In conclusione la validità di un verbale di conciliazione non dipende dalla sede di sottoscrizione ma dalla consapevolezza e genuina volontà del lavoratore, con specifici criteri per l'onere della prova basati sulla sede di conclusione dell'accordo.
In tema di conciliazione sindacale, la sottoscrizione dell'accordo presso la sede di un sindacato, in conformità alle previsioni dell'art. 412-ter c.p.c. e del contratto collettivo applicabile, non costituisce un requisito formale, ma funzionale, in quanto volto ad assicurare che la volontà del lavoratore sia espressa in modo genuino e non coartato; ne consegue che la stipula in una sede diversa non produce alcun effetto invalidante sulla transazione se il datore di lavoro prova che il dipendente ha avuto, grazie all'effettiva assistenza sindacale, piena consapevolezza delle dichiarazioni negoziali sottoscritte.
Cassazione civile, sez. lav., ordinanza 18/01/2024 (ud. 22/11/2023) n. 1975
FATTI DI CAUSA
1. - Fl.Il., aveva lavorato alle dipendenze di Obiettivo Impresa di Vi.Ma. & C. sas presso la sede legale in Caserta, con mansioni di segretaria e centralinista da febbraio 2002, sebbene con inquadramento nel livello V ccnl solo da maggio 2003.
Deduceva che, a decorrere da gennaio 2003, aveva iniziato a svolgere mansioni superiori di addetta alla elaborazione dati e paghe; dal 2004 mansioni di contabile di ordine tipiche del IV livello; dal gennaio 2005 mansioni di analisi e gestione della contabilità e della cassa.
Aggiungeva di aver lavorato fino al mese di novembre da lunedì a venerdì dalle ore 08,30 alle ore 12,30 e dalle ore 14,30 alle ore 18,30, ma di aver lavorato spesso anche oltre le otto ore giornaliere e spesso anche il sabato mattina. Precisava che, per poter beneficiare di astensione facoltativa, da maggio 2006 a gennaio 2007 aveva lavorato sei ore giornaliere per cinque giorni alla settimana, ma successivamente aveva ripreso l'orario completo.
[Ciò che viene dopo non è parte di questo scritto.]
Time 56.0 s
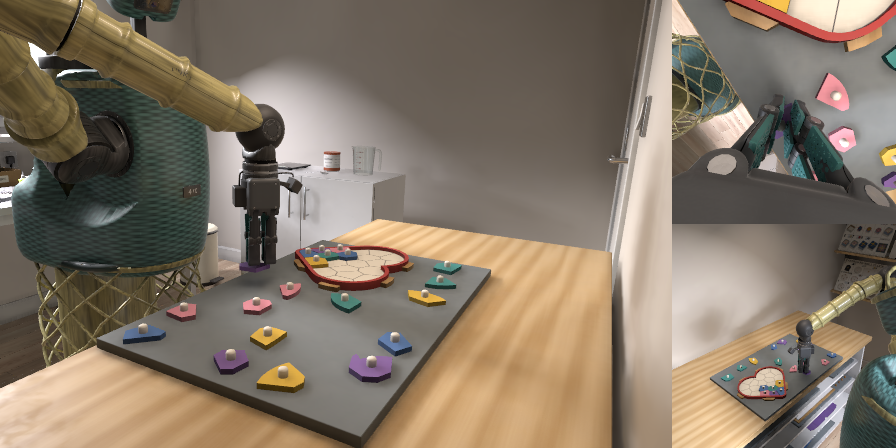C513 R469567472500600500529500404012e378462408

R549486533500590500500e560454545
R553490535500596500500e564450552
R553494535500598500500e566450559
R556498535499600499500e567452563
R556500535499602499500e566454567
Deduceva di aver sottoscritto in data 12/03/2008 un verbale di conciliazione in sede sindacale, di cui non le era stata lettura.
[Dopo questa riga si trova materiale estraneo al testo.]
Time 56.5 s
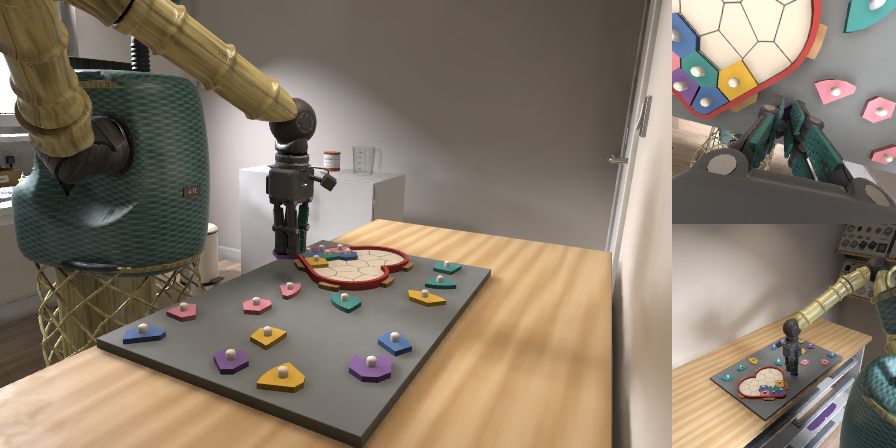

Adìva pertanto il Tribunale di S. M. Capua Vetere per ottenere, previa declaratoria di nullità della conciliazione, l'accertamento del rapporto di lavoro subordinato fin da febbraio 2002, l'accertamento dello svolgimento di mansioni superiori proprie del IV livello e poi, da gennaio 2005, del III livello, la conseguente condanna della società al pagamento delle differenze retributive, pari alla somma di Euro 56.078,07.
2. - Costituitosi il contraddittorio, il Tribunale dichiarava inammissibile la domanda per intervenuta conciliazione.
3. - Con la sentenza indicata in epigrafe la Corte d'Appello rigettava il gravame interposto dalla Fl.Il..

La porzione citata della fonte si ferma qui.